Si la continuité est de mise chez Carlos Reygadas, mêlant une nouvelle fois paysages et désamours, Nuestro tiempo induit toutefois une véritable évolution au sein de son œuvre : bien plus bergmanien que malickien, dans un style plus maîtrisé et moins abstrait que dans Post Tenebras Lux, il renouvelle avec force l’une des thématiques les plus usitées de notre temps, celle de la crise conjugale.
Habituellement circonscrite au sein d’un huis clos familial, elle prend cette fois-ci la forme d’une véritable tempête, parcourant aussi bien ce ranch perdu au cœur du Mexique que le cœur perdu de Juan, responsable et témoin impuissant de la lente déliquescence de son couple. Certes les ingrédients qui la composent sont connus de tous – rancœur, jalousie, non-dits, etc. - mais la mise en scène de Carlos Reygadas rend son spectacle fascinant : en s’adossant à la matière ou au tellurique, en faisant de la nature et du monde bovidé un habile contrepoint, il parvient véritablement à matérialiser les atermoiements et l’ambiguïté des Hommes.
Dès son ouverture, qui reprend et prolonge celle de Post Tenebras Lux, Nuestro tiempo s’inscrit dans un registre sensoriel en invoquant un retour aux sources originelles : sur l’éden terrestre, vivent en symbiose hommes et femmes, enfants et adultes, maîtres et serviteurs. Baignant tous dans une même eau boueuse, enfants et adolescents séduisent, vivent et touchent du doigt un instant de bonheur. Tandis que sur la terre ferme, ouvriers et patrons se toisent, s’opposent, s’affrontent tacitement. Le bonheur, pour eux, semble déjà loin.
À travers ce microcosme social ainsi reconstitué, dans une séquence où le naturalisme et la contemplation invitent habilement à l’introspection, Reygadas amorce un questionnement existentiel des plus passionnants : pourquoi, alors que nous sommes tous issus d’une même glaise originelle, finit-on par nous écharper, nous mentir, nous faire souffrir ? Pourquoi tant de beauté ou d’harmonie d’un côté, et de laideur ou de discorde de l’autre ? Par quels mécanismes étranges, l’Homme parvient-il à souiller son paradis, à précipiter son propre malheur ?

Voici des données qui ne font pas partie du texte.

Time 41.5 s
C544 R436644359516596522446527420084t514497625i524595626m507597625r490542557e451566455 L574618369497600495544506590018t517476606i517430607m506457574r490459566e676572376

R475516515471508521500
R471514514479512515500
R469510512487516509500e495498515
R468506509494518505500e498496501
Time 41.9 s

Pour tenter de répondre à ces questions, il porte son regard sur un ranch où il est question également de cohabitation harmonieuse entre les sexes, les générations, les classes sociales différentes, et plus généralement entre l’Homme et le monde qui l’entoure. Si le scénario est prévisible et peu étoffé, c’est bien grâce à sa mise en scène, immersive, sensorielle et délicatement lyrique, que Reygadas révèle les dissonances intimes : en nous faisant entendre la rupture de ton provoquée par un concert de timbales, il nous fait percevoir la disharmonie induite par la survenue de la jalousie au sein du couple ; en nous laissant voir la mécanique interne d’une voiture, lorsque Esther est perdue dans ses pensées adultérines, il nous rappelle l’engrenage dans lequel le couple tombe ; en filmant l’encornade fatale des taureaux, il identifie la propre rage de Juan. Pour Reygadas, la surface des choses n’a d’intérêt qu’à être percée : de l’immensité des paysages de Tlaxcala à l’intimité du couple, tout le film ne tient qu’à décrire un mouvement vers l’avant, vers les entrailles de la vie, vers la profondeur des sentiments.

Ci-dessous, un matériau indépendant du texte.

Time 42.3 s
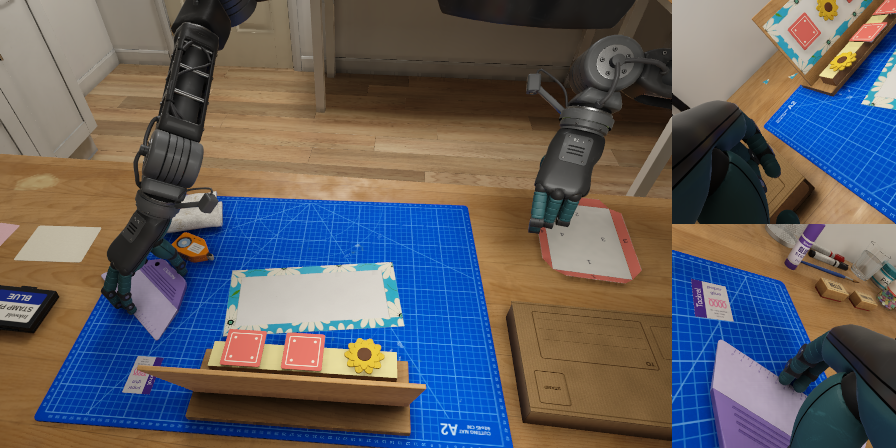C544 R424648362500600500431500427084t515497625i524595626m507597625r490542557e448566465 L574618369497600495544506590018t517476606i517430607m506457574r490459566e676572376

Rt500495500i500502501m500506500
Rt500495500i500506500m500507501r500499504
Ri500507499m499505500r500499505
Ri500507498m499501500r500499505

Seulement, celle-ci n’est jamais véritablement atteinte, et c’est bien là où le film déçoit quelque peu : sur-écrits, les dialogues véhiculent moins une vérité dramatique qu’une impression d’artificialité (renforcée notamment par la voix-off) ; la construction métaphorique, parfois un peu trop démonstrative (la symbolique du taureau), flirte dangereusement avec le poncif (les relations homme/ femme, la virilité du mâle …) ; quant à l’étirement des séquences, notamment dans la première partie du film, elle ne semble nullement justifiée et met souvent à mal notre patience. On peut difficilement éviter la comparaison avecRoma de Cuarón qui, finalement, réussi là où Nuestro tiempo échoue : plus intimiste, plus subtile, plus proche d’une vérité bouleversante.
Cela étant dit, Nuestro tiempo sait potentialiser la force de ses images, notamment en illustrant l’ambivalence propre à nos existences : nos déluges intérieurs sont aussi bien la manifestation de nos imperfections que le signe de notre attachement au monde qui nous entoure.